Bisnis.com, JAKARTA - Pejabat Australia menanggapi turunnya harga nikel yang memberikan tekanan pada produsen nikel di seluruh dunia dan meningkatkan kemungkinan penutupan tambang secara besar-besaran.
Asisten Menteri Perdagangan dan Manufaktur Australia Tim Ayres, mengatakan bahwa pada hari ini, Kamis (25/1) Menteri Sumber Daya negaranya telah mengadakan pertemuan dengan para produsen setara untuk membahas kondisi pasar.
“Saya berharap dia akan membuat beberapa pengumuman hari ini mengenai posisi pemerintah Australia terkait isu-isu tersebut. Jadi saya tidak ingin mendahului proses itu,” jelasnya kepada Bisnis, Kamis (25/1/2024).
Lanjutnya, ia mengatakan bahwa Australia sangat tertarik untuk melanjutkan pekerjaan yang telah dimulai dengan pemerintah Indonesia, khususnya dalam hal standar lingkungan dan standar tata kelola.
Adapun, kerjasama ESG yang telah dimulai dari Negeri Kangguru tersebut merupakan persyaratan Australia bagi produsen nikel di negaranya dan Indonesia, untuk terus meningkatkan standar ESG guna memenuhi permintaan seluruh dunia.
“[Hal tersebut] akan menjadi fitur yang sangat kuat bagi masa depan pasar Nikel, dan Australia terlibat di tingkat bilateral untuk mendukung pekerjaan itu,” terangnya ketika ditemui di kediaman Duta Besar Australia di Jakarta.
Baca Juga
Kemudian, Ayres juga menuturkan bahwa Australia akan memastikan bersama dengan London Metal Exchange (LME) agar nikel diperhitungkan dalam posisi kompetitif di masa depan.
Mengutip Bloomberg, penerima dampak penurunan harga nikel terbesar sejauh ini adalah Australia. Pada Senin (22/1) produsen nikel milik miliarder Andrew Forrest, Wyloo Metals Pty Ltd. mengatakan pihaknya menutup tambangnya. BHP Group Ltd. mengatakan pihaknya menutup sebagian pabrik pengolahannya.
Kemudian, First Quantum Minerals Ltd. juga menangguhkan tambang nikel di Ravensthorpe, Australia Barat dan memangkas sepertiga karyawannya. Harga nikel juga telah menurun lebih dari 40% pada tahun lalu.
Hal ini kemudian menambah tekanan pada biaya operasi yang lebih tinggi dan dapat menimbulkan risiko besar bagi proyek-proyek di luar Indonesia. Pertumbuhan permintaan yang lebih lesu pada sektor kendaraan listrik juga menjadi hambatan. Komoditas ini diperdagangkan mendekati US$16.000 per ton, yakni mendekati level terendah sejak 2021.

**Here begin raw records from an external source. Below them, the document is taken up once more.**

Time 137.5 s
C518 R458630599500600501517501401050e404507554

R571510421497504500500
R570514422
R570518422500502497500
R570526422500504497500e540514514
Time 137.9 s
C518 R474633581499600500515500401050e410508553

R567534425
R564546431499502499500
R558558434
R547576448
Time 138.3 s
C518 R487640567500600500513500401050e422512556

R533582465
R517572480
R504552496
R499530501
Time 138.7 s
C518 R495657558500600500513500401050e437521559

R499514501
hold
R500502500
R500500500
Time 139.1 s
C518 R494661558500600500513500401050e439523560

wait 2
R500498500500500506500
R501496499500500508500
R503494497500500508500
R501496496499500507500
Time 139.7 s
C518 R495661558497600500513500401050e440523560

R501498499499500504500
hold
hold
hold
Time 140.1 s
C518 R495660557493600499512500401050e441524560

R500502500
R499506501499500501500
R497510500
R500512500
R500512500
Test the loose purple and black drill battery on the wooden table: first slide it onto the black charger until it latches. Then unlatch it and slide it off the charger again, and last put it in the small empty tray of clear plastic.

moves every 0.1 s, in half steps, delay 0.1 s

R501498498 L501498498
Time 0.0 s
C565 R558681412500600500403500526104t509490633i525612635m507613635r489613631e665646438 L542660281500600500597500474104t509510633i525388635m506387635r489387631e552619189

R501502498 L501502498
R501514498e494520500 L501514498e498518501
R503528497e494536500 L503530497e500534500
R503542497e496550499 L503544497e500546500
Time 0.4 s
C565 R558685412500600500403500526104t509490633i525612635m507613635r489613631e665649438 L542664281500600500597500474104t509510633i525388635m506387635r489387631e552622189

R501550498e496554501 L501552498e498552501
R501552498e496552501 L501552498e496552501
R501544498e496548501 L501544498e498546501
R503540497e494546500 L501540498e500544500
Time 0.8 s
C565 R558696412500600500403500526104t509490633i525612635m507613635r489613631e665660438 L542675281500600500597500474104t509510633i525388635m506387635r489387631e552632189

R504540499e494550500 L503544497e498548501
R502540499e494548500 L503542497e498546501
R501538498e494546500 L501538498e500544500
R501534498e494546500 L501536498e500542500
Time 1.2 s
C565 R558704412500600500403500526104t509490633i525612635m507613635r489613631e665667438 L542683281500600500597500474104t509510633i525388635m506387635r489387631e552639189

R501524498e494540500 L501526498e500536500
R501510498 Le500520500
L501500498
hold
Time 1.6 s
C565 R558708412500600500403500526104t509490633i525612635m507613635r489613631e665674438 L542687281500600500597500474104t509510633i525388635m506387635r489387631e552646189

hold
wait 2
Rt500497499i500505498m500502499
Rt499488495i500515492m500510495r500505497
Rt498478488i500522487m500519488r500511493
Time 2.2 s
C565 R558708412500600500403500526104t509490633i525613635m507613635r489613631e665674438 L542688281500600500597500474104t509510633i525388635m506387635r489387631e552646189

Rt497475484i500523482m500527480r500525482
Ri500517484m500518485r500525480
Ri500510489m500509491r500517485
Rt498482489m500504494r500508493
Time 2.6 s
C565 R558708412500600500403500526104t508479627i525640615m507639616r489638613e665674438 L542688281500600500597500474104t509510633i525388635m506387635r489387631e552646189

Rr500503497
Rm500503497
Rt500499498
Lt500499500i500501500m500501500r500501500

Sementara itu, analis di BloombergNEF Allan Ray Restauro mengatakan bahwa proyek-proyek di Indonesia lebih fleksibel dalam menyerap dampak penurunan harga nikel. Hal ini berarti pasokan global secara keseluruhan akan terus meningkat, meskipun ada pembatasan produksi di tempat lain.